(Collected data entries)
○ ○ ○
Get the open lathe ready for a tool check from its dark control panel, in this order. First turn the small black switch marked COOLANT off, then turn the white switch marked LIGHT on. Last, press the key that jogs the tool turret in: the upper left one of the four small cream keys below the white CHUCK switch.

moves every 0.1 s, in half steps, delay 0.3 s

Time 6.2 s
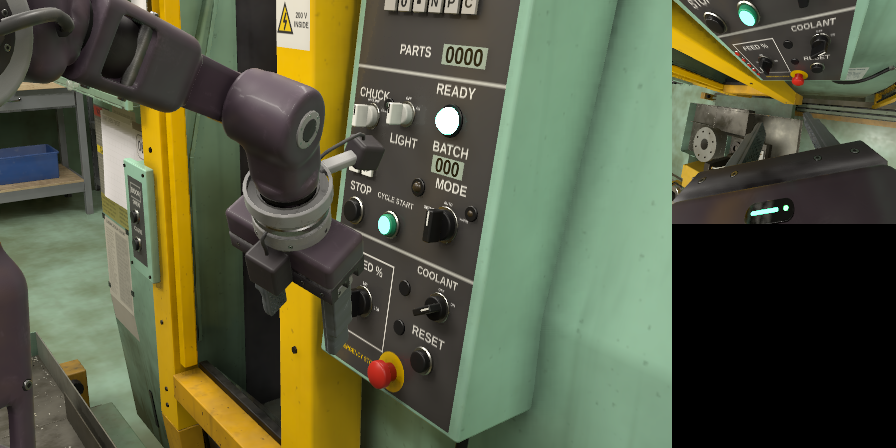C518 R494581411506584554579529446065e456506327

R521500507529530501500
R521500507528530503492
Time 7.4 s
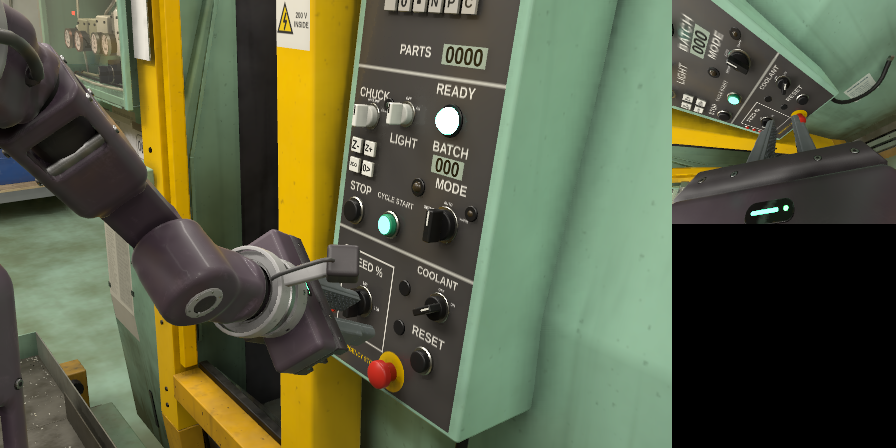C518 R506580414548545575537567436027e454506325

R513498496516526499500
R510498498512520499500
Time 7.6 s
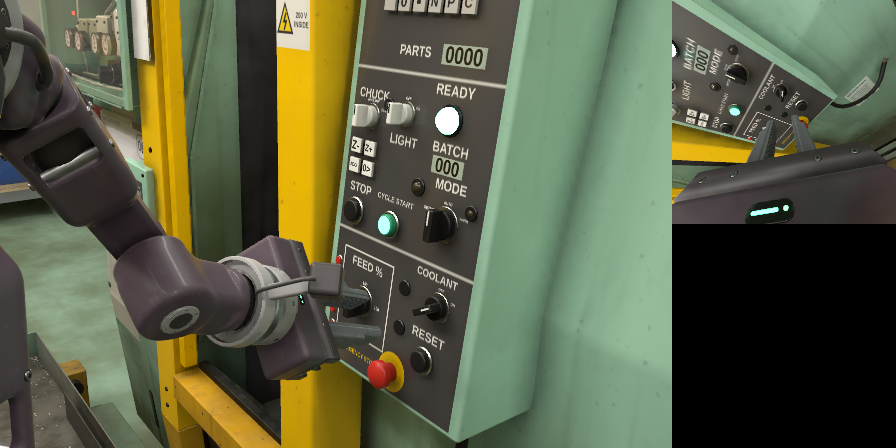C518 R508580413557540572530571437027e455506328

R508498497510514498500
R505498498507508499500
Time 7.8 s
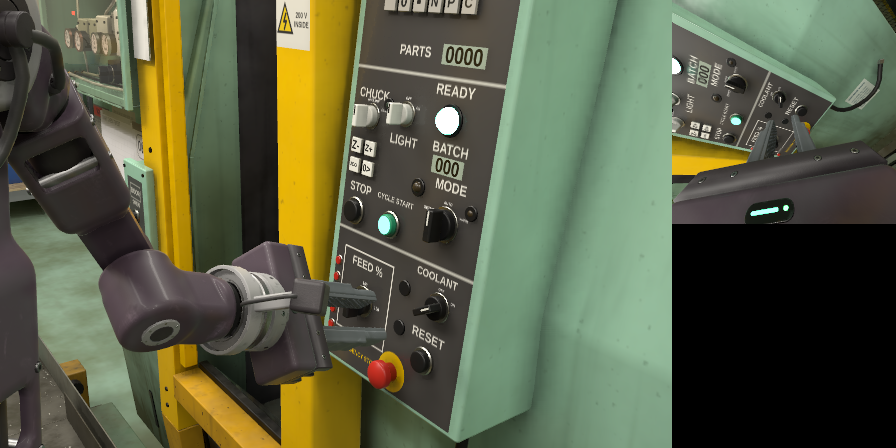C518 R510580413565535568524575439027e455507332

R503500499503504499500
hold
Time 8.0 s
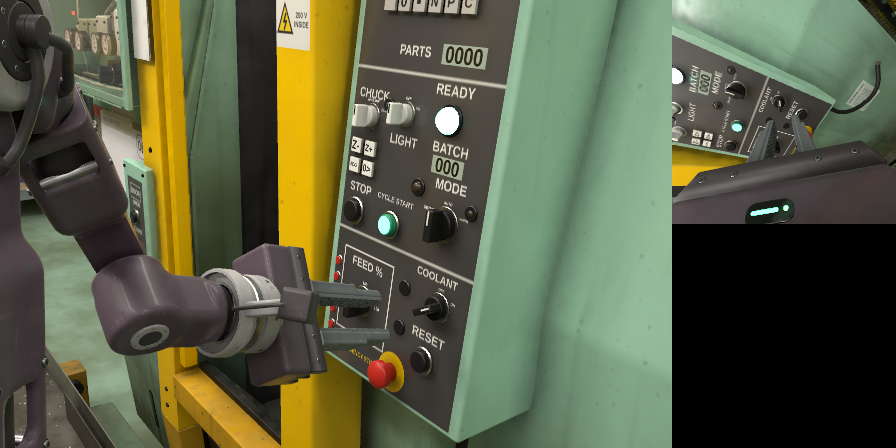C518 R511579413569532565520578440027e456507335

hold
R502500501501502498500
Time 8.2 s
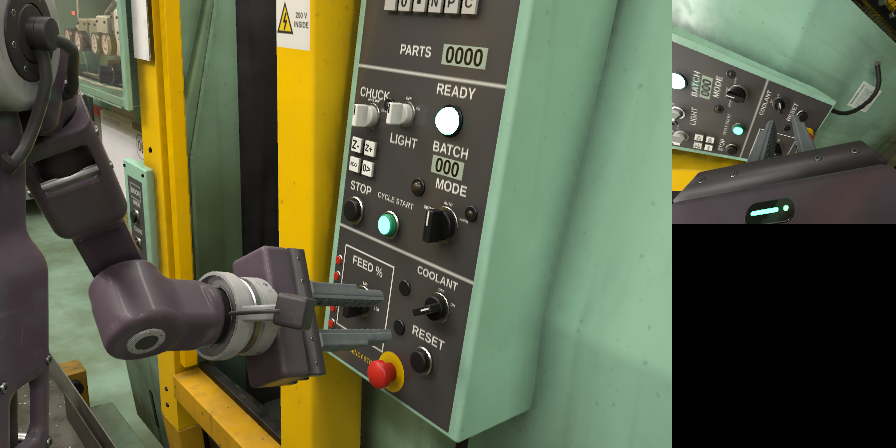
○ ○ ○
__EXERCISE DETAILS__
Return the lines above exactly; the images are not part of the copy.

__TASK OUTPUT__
Get the open lathe ready for a tool check from its dark control panel, in this order. First turn the small black switch marked COOLANT off, then turn the white switch marked LIGHT on. Last, press the key that jogs the tool turret in: the upper left one of the four small cream keys below the white CHUCK switch.

moves every 0.1 s, in half steps, delay 0.3 s

Time 6.2 s
C518 R494581411506584554579529446065e456506327

R521500507529530501500
R521500507528530503492
Time 7.4 s
C518 R506580414548545575537567436027e454506325

R513498496516526499500
R510498498512520499500
Time 7.6 s
C518 R508580413557540572530571437027e455506328

R508498497510514498500
R505498498507508499500
Time 7.8 s
C518 R510580413565535568524575439027e455507332

R503500499503504499500
hold
Time 8.0 s
C518 R511579413569532565520578440027e456507335

hold
R502500501501502498500
Time 8.2 s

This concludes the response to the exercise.